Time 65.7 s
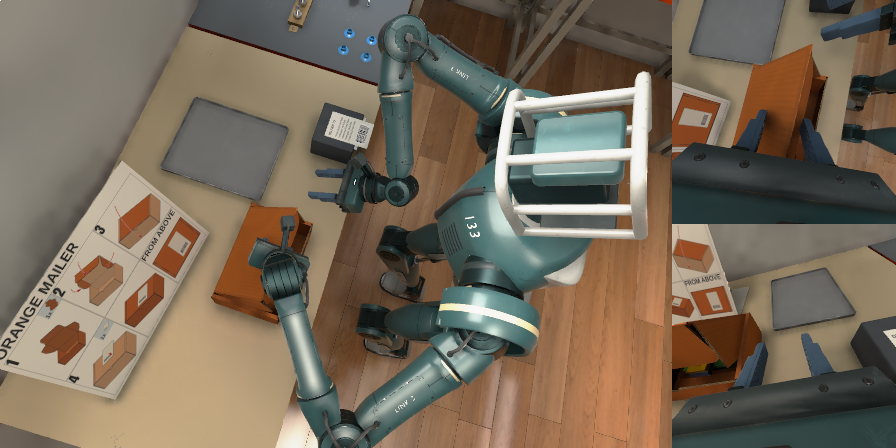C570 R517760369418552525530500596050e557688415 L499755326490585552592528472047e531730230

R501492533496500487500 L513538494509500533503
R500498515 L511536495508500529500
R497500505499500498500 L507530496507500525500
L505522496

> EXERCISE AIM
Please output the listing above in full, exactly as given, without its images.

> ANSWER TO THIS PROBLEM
Time 65.7 s
C570 R517760369418552525530500596050e557688415 L499755326490585552592528472047e531730230

R501492533496500487500 L513538494509500533503
R500498515 L511536495508500529500
R497500505499500498500 L507530496507500525500
L505522496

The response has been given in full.